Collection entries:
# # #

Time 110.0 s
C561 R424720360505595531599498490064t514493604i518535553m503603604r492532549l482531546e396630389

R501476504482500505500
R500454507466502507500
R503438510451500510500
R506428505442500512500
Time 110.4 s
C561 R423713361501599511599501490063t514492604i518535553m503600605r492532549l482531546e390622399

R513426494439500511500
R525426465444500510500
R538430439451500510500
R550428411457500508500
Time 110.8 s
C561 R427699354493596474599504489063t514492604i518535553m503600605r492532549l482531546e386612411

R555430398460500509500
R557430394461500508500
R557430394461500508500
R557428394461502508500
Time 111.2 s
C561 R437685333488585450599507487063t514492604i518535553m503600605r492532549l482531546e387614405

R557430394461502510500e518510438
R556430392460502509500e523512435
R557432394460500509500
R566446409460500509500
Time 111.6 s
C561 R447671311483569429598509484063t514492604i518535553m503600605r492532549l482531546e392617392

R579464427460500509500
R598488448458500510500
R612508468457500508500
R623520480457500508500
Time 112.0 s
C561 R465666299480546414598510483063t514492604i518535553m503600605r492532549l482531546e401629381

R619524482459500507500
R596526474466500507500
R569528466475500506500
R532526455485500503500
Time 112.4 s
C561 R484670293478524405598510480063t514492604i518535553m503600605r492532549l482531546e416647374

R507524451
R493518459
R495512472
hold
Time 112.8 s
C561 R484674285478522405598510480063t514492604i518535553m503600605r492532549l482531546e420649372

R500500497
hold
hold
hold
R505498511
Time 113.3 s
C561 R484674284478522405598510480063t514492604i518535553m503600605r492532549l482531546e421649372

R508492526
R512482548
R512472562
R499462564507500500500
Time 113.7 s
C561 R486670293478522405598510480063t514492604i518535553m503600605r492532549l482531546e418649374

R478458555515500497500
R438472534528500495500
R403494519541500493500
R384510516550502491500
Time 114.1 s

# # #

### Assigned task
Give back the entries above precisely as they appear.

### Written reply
Time 110.0 s
C561 R424720360505595531599498490064t514493604i518535553m503603604r492532549l482531546e396630389

R501476504482500505500
R500454507466502507500
R503438510451500510500
R506428505442500512500
Time 110.4 s
C561 R423713361501599511599501490063t514492604i518535553m503600605r492532549l482531546e390622399

R513426494439500511500
R525426465444500510500
R538430439451500510500
R550428411457500508500
Time 110.8 s
C561 R427699354493596474599504489063t514492604i518535553m503600605r492532549l482531546e386612411

R555430398460500509500
R557430394461500508500
R557430394461500508500
R557428394461502508500
Time 111.2 s
C561 R437685333488585450599507487063t514492604i518535553m503600605r492532549l482531546e387614405

R557430394461502510500e518510438
R556430392460502509500e523512435
R557432394460500509500
R566446409460500509500
Time 111.6 s
C561 R447671311483569429598509484063t514492604i518535553m503600605r492532549l482531546e392617392

R579464427460500509500
R598488448458500510500
R612508468457500508500
R623520480457500508500
Time 112.0 s
C561 R465666299480546414598510483063t514492604i518535553m503600605r492532549l482531546e401629381

R619524482459500507500
R596526474466500507500
R569528466475500506500
R532526455485500503500
Time 112.4 s
C561 R484670293478524405598510480063t514492604i518535553m503600605r492532549l482531546e416647374

R507524451
R493518459
R495512472
hold
Time 112.8 s
C561 R484674285478522405598510480063t514492604i518535553m503600605r492532549l482531546e420649372

R500500497
hold
hold
hold
R505498511
Time 113.3 s
C561 R484674284478522405598510480063t514492604i518535553m503600605r492532549l482531546e421649372

R508492526
R512482548
R512472562
R499462564507500500500
Time 113.7 s
C561 R486670293478522405598510480063t514492604i518535553m503600605r492532549l482531546e418649374

R478458555515500497500
R438472534528500495500
R403494519541500493500
R384510516550502491500
Time 114.1 s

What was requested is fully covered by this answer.